Trade-offs in Representation: The results highlight a potential imbalance between TWLV-I's patch-level and video-level representations. Addressing this discrepancy should be a key focus for future enhancements to the model.

These findings underscore the importance of diverse pretraining data in developing robust video foundation models. They also point to specific areas where TWLV-I can be improved to better compete with specialized models on motion-centric tasks while maintaining its strong performance on appearance-based benchmarks.

‍

4 - ImageNet Classification

To assess the versatility of video foundation models and their potential to function as general vision models, we evaluated TWLV-I's performance on the ImageNet classification task. This benchmark provides insights into the model's ability to process and understand static images, which is crucial for a comprehensive video understanding system.

‍

4.1 - Results and Analysis

The ImageNet classification results are presented in the last columns of Table 3 (linear probing) and Table 5 (attentive probing). Key observations include:

Correlation with Appearance-Centric Tasks: Generally, models that excel in appearance-centric action recognition tasks (e.g., Kinetics-400) also demonstrate strong performance on the ImageNet benchmark. This correlation suggests that the features learned for video understanding can transfer effectively to static image classification.
TWLV-I's Performance:
- In linear probing (Table 3), TWLV-I-ViT-L achieves 72.98% Top-1 accuracy on ImageNet, which is competitive but not leading.
- For attentive probing (Table 5), TWLV-I-ViT-L shows improved performance with 79.19% Top-1 accuracy, indicating better utilization of learned features through attention mechanisms.
Comparison with Specialized Models: While TWLV-I shows strong performance on video-based tasks, there's a noticeable gap in ImageNet classification compared to some specialized models. For instance, InternVideo2 significantly outperforms TWLV-I on ImageNet, although this gap narrows or even reverses in video action recognition tasks.

‍

4.2 - Implications and Insights

Given such observations, we deduce the following insights:

Static Image Processing Limitations: The results suggest that TWLV-I has some limitations in processing static images compared to models optimized for this task. This indicates an area for potential improvement in future iterations of the model.
Motion Information Utilization: The narrowing performance gap between TWLV-I and other models in video tasks, despite lower ImageNet scores, suggests that TWLV-I effectively leverages motion information for video understanding. This ability complements its appearance-based features, resulting in strong overall video analysis performance.
Balancing Video and Image Capabilities: To evolve TWLV-I beyond being solely a video model, future research should focus on enhancing its ability to understand single images without compromising its strong video analysis capabilities.

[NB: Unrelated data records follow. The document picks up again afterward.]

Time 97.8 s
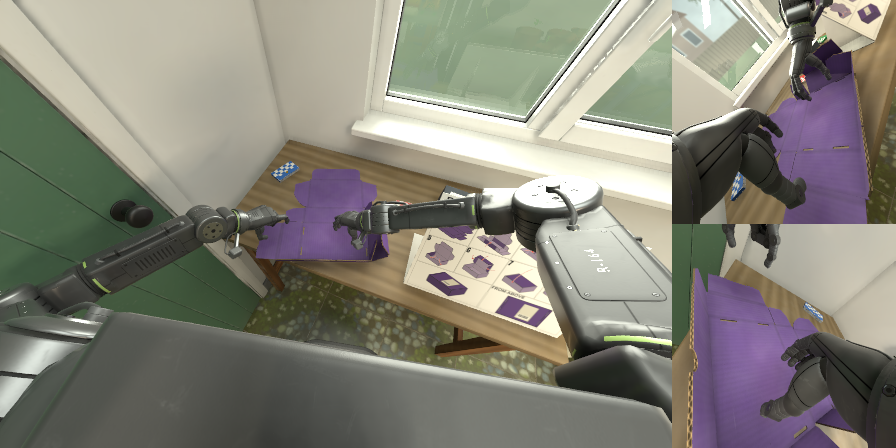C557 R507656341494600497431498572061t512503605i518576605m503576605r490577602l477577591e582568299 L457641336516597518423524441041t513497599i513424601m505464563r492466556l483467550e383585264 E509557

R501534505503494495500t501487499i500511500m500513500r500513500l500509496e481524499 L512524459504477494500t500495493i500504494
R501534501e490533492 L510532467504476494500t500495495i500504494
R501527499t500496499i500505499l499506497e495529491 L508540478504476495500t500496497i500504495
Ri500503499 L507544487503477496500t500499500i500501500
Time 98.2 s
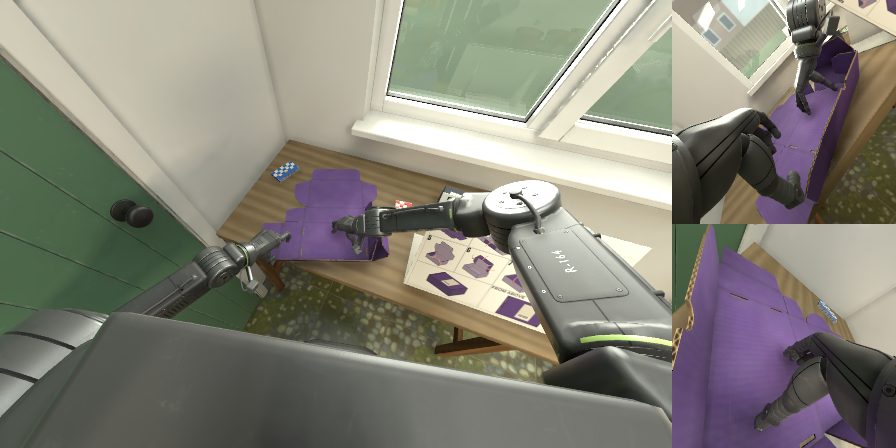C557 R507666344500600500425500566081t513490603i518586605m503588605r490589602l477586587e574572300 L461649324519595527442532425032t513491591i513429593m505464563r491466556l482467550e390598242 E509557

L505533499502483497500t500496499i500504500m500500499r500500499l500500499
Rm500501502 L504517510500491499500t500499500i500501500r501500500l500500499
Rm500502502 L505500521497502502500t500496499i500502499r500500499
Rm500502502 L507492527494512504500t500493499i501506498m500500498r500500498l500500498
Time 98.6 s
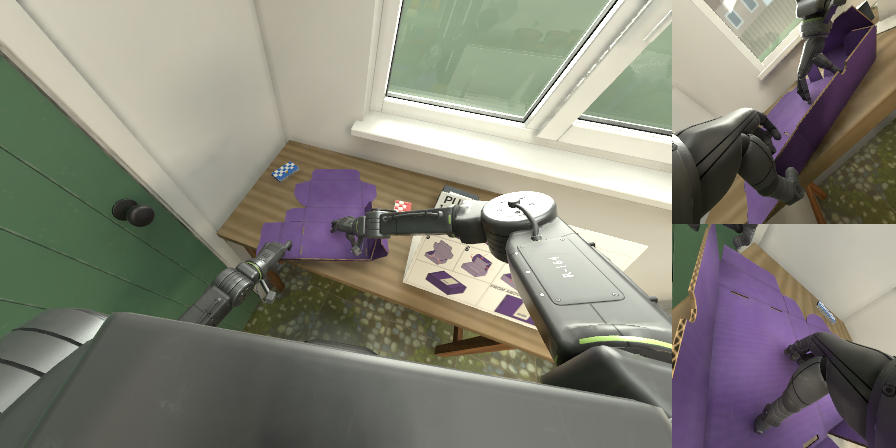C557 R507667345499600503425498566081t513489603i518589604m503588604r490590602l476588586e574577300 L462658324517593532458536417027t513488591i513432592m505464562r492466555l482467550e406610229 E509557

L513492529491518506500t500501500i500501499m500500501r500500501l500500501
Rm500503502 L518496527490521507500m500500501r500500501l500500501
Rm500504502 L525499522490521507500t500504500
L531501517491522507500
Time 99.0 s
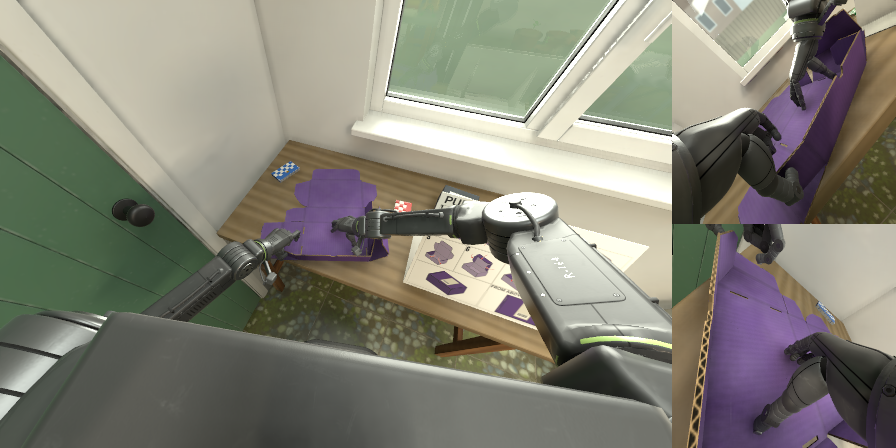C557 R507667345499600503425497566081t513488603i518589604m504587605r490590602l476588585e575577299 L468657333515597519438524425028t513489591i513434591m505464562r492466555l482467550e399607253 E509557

Overall, while TWLV-I demonstrates strong capabilities in video understanding tasks, the ImageNet classification results highlight areas for improvement in static image processing. Addressing these limitations could lead to a more comprehensive visual foundation model capable of excelling across both video and image domains.

‍

5 - Temporal Action Localization

Temporal Action Localization (TAL) is a critical task in video understanding that involves identifying and localizing specific actions within untrimmed videos. This task is particularly important for applications in autonomous driving, sports analysis, and content-based video retrieval. TAL requires models to analyze long, complex videos and precisely determine both the temporal boundaries and class labels of distinct actions occurring within them.

‍

5.1 - Evaluation Perspectives

TAL evaluates video foundation models from two key perspectives:

Temporal Sensitivity: The ability to identify if an action of interest occurs at a specific time step.
Instance Discrimination: The capability to distinguish or group frame-wise segments into complete action instances.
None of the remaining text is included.